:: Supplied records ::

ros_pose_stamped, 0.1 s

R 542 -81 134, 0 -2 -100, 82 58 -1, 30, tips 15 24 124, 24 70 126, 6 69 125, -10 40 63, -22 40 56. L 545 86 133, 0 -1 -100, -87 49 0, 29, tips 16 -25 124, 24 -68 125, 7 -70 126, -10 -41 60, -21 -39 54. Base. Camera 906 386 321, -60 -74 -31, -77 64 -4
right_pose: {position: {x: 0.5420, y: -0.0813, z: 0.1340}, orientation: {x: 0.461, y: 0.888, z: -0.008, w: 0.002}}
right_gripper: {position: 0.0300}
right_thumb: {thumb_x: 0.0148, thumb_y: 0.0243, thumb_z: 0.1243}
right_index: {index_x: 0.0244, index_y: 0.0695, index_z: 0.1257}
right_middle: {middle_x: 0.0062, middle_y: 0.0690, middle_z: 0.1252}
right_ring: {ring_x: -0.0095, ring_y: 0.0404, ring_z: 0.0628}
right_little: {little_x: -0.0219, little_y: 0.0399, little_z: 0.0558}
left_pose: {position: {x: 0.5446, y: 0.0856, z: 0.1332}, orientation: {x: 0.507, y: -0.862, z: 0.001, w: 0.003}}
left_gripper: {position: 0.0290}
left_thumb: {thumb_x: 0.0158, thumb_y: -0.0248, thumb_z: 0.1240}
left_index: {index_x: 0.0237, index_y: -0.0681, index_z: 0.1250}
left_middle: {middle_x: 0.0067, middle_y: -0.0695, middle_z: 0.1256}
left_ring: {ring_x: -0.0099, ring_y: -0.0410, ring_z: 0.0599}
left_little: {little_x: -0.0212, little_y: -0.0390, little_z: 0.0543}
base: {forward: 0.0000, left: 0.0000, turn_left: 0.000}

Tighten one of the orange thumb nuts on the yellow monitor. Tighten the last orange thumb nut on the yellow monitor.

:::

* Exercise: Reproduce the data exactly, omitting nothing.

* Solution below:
ros_pose_stamped, 0.1 s

R 542 -81 134, 0 -2 -100, 82 58 -1, 30, tips 15 24 124, 24 70 126, 6 69 125, -10 40 63, -22 40 56. L 545 86 133, 0 -1 -100, -87 49 0, 29, tips 16 -25 124, 24 -68 125, 7 -70 126, -10 -41 60, -21 -39 54. Base. Camera 906 386 321, -60 -74 -31, -77 64 -4
right_pose: {position: {x: 0.5420, y: -0.0813, z: 0.1340}, orientation: {x: 0.461, y: 0.888, z: -0.008, w: 0.002}}
right_gripper: {position: 0.0300}
right_thumb: {thumb_x: 0.0148, thumb_y: 0.0243, thumb_z: 0.1243}
right_index: {index_x: 0.0244, index_y: 0.0695, index_z: 0.1257}
right_middle: {middle_x: 0.0062, middle_y: 0.0690, middle_z: 0.1252}
right_ring: {ring_x: -0.0095, ring_y: 0.0404, ring_z: 0.0628}
right_little: {little_x: -0.0219, little_y: 0.0399, little_z: 0.0558}
left_pose: {position: {x: 0.5446, y: 0.0856, z: 0.1332}, orientation: {x: 0.507, y: -0.862, z: 0.001, w: 0.003}}
left_gripper: {position: 0.0290}
left_thumb: {thumb_x: 0.0158, thumb_y: -0.0248, thumb_z: 0.1240}
left_index: {index_x: 0.0237, index_y: -0.0681, index_z: 0.1250}
left_middle: {middle_x: 0.0067, middle_y: -0.0695, middle_z: 0.1256}
left_ring: {ring_x: -0.0099, ring_y: -0.0410, ring_z: 0.0599}
left_little: {little_x: -0.0212, little_y: -0.0390, little_z: 0.0543}
base: {forward: 0.0000, left: 0.0000, turn_left: 0.000}

Tighten one of the orange thumb nuts on the yellow monitor. Tighten the last orange thumb nut on the yellow monitor.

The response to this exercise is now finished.